The first thing I learned to cook was a pan of popovers. My dad thought he was cute to teach me. He’d shoo me off to make them Saturday mornings, and then read the paper in peace. I knew his motives but didn’t mind. Nice story, right? The point is, it paid off.
At some point in our relationship, I discovered that the wife and I share an affection for popovers. It was nice knowing of at least one thing I can do for her –say to repent for referring to her as “the wife” in print. In turn, she taught me to truly appreciate popovers. For me they had been mostly amusing, a memento. She opened my eyes to the obsession.

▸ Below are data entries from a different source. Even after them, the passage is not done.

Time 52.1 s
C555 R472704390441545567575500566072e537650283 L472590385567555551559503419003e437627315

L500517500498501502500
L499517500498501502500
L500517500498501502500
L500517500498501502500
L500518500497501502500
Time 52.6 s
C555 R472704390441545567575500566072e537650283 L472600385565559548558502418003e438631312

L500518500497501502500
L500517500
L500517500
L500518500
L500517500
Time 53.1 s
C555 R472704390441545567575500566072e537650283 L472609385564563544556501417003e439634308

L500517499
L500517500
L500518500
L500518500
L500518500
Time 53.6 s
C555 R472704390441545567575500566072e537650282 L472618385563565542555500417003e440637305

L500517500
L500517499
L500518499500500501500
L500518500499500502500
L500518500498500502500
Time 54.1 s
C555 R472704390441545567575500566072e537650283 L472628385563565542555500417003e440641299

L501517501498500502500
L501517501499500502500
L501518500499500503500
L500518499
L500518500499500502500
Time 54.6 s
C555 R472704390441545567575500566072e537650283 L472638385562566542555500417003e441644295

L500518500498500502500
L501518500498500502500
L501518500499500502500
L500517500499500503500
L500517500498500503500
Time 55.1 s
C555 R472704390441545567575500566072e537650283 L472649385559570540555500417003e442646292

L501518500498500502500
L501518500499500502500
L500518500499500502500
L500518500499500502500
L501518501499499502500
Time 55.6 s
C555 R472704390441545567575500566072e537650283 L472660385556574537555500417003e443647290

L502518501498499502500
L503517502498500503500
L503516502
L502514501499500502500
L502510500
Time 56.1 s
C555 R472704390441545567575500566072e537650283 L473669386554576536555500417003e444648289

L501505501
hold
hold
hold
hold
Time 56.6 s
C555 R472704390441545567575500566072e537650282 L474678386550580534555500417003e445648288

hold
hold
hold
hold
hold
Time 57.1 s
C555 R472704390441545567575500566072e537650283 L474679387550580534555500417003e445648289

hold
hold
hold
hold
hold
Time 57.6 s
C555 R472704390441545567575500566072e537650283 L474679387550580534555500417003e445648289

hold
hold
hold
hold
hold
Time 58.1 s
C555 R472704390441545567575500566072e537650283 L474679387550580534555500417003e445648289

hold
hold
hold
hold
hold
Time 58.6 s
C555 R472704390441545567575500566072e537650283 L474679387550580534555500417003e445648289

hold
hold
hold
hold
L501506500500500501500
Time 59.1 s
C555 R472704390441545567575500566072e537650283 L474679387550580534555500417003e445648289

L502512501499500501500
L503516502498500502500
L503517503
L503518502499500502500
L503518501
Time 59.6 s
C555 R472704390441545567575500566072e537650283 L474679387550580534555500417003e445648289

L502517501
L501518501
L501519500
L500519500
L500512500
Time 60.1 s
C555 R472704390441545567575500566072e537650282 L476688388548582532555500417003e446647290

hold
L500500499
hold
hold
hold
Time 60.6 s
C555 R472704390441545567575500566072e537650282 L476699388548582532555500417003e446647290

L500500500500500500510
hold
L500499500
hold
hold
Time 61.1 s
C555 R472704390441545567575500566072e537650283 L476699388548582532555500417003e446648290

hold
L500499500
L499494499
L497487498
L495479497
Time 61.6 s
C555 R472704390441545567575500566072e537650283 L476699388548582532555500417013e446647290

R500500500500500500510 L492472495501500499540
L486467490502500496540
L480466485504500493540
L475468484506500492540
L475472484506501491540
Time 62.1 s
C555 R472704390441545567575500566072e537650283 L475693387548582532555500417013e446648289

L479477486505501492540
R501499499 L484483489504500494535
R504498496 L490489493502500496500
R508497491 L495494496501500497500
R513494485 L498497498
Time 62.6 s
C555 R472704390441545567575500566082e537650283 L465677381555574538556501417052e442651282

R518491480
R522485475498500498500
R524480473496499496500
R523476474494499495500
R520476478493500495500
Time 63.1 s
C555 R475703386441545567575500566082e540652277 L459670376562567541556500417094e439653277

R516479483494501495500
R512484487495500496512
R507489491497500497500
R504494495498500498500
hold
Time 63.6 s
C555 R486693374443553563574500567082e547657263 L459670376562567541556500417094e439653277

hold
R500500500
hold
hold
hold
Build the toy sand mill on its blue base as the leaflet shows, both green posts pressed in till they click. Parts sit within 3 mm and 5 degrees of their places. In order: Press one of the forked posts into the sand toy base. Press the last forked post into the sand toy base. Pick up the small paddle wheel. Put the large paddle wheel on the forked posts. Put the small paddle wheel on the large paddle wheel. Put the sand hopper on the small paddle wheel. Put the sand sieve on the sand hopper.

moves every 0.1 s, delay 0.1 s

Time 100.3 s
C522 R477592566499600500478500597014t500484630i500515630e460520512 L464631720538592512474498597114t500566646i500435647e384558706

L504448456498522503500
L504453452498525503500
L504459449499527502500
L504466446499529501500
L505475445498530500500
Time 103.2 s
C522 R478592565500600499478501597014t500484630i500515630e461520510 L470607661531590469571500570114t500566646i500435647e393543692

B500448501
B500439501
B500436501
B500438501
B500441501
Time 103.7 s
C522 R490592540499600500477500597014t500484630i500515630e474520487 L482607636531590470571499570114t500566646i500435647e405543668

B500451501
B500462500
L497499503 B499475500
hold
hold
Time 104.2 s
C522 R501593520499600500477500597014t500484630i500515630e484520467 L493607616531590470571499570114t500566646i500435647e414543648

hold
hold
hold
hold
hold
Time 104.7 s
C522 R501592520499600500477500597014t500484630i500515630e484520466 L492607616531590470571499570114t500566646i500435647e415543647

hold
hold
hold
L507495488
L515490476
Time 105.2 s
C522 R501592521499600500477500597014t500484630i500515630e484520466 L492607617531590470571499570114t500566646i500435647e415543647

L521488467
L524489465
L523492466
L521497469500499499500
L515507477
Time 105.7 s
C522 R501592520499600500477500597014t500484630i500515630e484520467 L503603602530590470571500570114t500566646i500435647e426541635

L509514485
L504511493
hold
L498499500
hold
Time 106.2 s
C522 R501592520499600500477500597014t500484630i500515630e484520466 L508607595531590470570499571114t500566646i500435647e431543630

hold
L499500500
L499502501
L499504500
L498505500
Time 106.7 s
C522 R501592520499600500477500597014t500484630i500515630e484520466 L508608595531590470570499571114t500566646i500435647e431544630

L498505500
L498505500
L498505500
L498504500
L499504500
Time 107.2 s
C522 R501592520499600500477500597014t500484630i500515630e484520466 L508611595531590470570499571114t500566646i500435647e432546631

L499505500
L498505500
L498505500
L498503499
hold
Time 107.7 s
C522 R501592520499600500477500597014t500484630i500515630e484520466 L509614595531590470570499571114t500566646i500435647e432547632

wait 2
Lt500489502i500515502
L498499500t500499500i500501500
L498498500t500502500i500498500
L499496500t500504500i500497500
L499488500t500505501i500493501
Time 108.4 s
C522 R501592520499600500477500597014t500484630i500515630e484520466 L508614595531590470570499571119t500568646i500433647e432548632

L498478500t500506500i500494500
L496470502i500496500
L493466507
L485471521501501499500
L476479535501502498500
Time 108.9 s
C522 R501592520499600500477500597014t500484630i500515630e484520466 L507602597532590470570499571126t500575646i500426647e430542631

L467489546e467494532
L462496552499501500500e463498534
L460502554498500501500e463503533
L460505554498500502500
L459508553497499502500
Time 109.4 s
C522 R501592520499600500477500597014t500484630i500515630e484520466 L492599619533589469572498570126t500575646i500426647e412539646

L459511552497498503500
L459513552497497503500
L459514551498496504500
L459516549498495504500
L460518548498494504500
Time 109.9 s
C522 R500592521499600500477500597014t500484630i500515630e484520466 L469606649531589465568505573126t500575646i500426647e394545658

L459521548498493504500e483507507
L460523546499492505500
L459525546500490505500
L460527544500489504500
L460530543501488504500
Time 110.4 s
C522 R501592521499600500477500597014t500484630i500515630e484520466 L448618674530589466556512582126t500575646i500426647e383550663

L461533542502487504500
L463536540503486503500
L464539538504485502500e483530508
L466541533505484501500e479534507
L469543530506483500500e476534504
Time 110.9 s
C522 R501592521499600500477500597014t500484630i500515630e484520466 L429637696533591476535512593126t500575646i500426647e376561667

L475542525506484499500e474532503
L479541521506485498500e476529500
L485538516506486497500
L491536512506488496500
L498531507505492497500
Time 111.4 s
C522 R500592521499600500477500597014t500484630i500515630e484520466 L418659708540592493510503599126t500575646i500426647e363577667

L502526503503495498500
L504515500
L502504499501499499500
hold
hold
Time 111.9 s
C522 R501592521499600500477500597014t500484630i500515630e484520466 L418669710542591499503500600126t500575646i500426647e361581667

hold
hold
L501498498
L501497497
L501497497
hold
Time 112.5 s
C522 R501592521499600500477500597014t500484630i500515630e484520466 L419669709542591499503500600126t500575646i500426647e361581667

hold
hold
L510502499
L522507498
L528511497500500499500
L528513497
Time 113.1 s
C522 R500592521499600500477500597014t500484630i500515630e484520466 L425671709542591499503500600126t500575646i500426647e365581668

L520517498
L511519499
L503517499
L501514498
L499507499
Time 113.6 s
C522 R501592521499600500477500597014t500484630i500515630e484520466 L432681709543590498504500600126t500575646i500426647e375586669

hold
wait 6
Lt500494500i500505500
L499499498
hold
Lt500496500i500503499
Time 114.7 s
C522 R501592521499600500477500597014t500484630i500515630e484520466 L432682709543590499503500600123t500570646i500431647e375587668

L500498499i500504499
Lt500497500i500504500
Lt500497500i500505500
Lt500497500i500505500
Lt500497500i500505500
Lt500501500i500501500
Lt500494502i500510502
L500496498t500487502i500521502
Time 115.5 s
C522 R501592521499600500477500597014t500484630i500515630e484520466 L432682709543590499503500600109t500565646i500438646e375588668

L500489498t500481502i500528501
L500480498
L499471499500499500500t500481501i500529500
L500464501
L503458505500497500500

She shared her theory of condiment selection and efficient plan of attack. Always in the right as she informs me I stink at stopping to smell the roses, she’s absolutely pinned the point down with popovers. Never have I enjoyed them more. Last season, scandalized at Renaissance Festival stands’ inadequate preparation, despite perpetually long lines, she still shared when she finally got one. It took two days to get it, I think. No exaggeration. Maybe hysteria, inspired by the scarcity, made it the best I’ve ever eaten, but probably it was the way she handed it to me.
The moral is that similar pieces from our pasts combined to forge a shared experience. That’s not to say that bonds can’t be forged over fresh encounters with food, just that foods that are intimately understood provide a powerful hook.
It doesn’t always work this way. Fresh out of culinary school, I once assumed I could do Stroganoff at least as well as the one she grew up eating. While mine was technically perfect (don’t mind saying so myself), it missed the point (which was predictably frustrating for me).
Eventually though, this helped me understand how memories ooze from the idiosyncrasies of a given family recipe. These dishes have been enjoyed at length, and often enough, for the eater to have an appreciation of every wrinkle: the crispy corner there, the browned bit, the aroma of some specific ingredient. There are expectations. Where a fancy meal out impresses with finesse and novelty, under dimmed bulbs in a fleeting time frame, the old-familiars cut to the core and linger there in natural light.
This might explain why one’ll spout about a crafty cocktail the other evening, while the solid cup of coffee this morning is too sacred to spill even a single word. My kids sometimes suppose they want a sip of said coffee, but in the end it’s always too “spicy.” I can’t recall ever having shared any cocktail (just imagine the shiver) but my daughter will sample beer without hesitation -troubling though not unexpected. She draws the line at Imperial Porter.